The sample data represents a two day, overnight trip to a technical conference, and lists the traveling expenses of the employee. Each expense is on a single line (row) and entered into the appropriate column based on the category. Note that the columns are subtotaled so you can see how much you spent within a category. If you didn’t need detailed “Descriptions” you could combine expenses on the same line. An example would be if you wanted to combine your travel expenses to the event. In a single row, you might have the “Description” as “Travel to Event” and then add mileage, meals, and miscellaneous expenses in the same row (see the Single Row Entry image). A disadvantage of this structure is that you lose descriptive details, and the ability to enter correct accounting codes. It might not work with your accounting department.

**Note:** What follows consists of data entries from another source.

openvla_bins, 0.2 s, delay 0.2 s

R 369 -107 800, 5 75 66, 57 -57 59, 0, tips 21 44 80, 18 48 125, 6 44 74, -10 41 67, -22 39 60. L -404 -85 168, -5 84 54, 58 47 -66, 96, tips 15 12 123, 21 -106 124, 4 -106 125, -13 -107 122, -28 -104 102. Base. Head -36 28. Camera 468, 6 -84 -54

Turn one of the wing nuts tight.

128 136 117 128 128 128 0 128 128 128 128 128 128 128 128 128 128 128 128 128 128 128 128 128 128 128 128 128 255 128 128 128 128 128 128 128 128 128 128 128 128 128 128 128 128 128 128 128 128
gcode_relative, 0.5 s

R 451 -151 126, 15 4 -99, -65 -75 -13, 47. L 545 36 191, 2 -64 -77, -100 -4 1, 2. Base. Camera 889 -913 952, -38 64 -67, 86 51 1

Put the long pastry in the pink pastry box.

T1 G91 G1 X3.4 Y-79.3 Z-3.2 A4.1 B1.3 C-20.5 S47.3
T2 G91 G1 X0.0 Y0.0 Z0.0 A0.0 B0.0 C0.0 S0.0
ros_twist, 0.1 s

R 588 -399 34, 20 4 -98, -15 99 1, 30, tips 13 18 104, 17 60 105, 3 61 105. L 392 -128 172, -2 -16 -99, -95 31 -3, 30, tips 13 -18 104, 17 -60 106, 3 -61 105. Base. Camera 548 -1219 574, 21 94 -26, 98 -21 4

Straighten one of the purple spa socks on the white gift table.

Now, whether you’re an employee or employer, you should have some ideas on how this Expense Report Form can help. As an employee, it can save you some frustration after the trip by reporting expenses – whether reimbursable or not. As an employer, adopting this reimbursement form can help you or your accounting department process travel expenses more quickly. A standardized form will help employees remember which line items are reimbursable, will make verifying their expenses faster to do, and will ease one of the more fraught interactions between employees and the company’s accountants.
Happy travels and, during your next business trip, keep this in mind, “If you think adventures are dangerous: try routine, it’s lethal.” - Paul Coelho (Make Time to See the World, #40).
(Note: This article references the features in Excel from Microsoft Office 365.)